3. The actual debt/NGDP ratio, relative to the target debt/NGDP ratio, keeps track of your history of declaring that circumstances are special.

Now let me list the advantages of a deficit target
1. Independence from monetary policy. The redemption value of debt is influenced by monetary policy decisions (both past and present). Thinking about targeting the level of debt/NGDP ratio also forces you to adjust the deficit for monetary policy stance.

And so hit the deficit target using equity finance. Hit the debt target using debt finance.

Ed Rector is not just rude, he is ignorant.

Monetary and fiscal policy were used in the past to target "full employment". Then in the 1970's they learned it didn't work.

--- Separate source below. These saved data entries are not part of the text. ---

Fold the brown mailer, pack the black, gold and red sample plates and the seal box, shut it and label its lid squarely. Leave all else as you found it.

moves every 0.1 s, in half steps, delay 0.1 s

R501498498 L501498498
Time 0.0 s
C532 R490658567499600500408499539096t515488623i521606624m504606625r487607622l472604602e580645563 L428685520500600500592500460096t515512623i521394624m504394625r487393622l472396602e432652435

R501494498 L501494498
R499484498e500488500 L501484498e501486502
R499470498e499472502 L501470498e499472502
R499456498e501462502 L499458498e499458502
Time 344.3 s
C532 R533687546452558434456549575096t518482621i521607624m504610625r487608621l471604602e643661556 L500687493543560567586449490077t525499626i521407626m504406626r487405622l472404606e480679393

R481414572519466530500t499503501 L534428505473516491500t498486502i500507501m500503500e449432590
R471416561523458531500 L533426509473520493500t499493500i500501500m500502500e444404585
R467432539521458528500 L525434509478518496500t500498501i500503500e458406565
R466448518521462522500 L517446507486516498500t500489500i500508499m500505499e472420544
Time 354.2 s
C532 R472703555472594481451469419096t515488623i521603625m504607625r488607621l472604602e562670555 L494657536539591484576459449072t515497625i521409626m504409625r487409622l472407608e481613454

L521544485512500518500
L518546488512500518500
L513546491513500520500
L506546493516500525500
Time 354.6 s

A country with its own currency, and that borrows in its own currency, may (if its debt/NGDP ratio gets too large) face a choice between hyperinflation or default. Some have chosen default. Hyperinflation is just default by another name.

Hyperinflation also allows all of those who have debts denominated in the national currency to default as well, robbing their creditors as well. It is almost like they are required to default, though I suppose that nothing prevents such a debtor from paying extra to compensate their creditors.

As a practical matter, a debt/tax revenue ratio might be better than a debt/gdp ratio. Your approach treats all national income as if it belongs to the government.

Is a debt target really the equivalent of a price-level target?

A price level target has units of dollars; an inflation target has units of dollars per year.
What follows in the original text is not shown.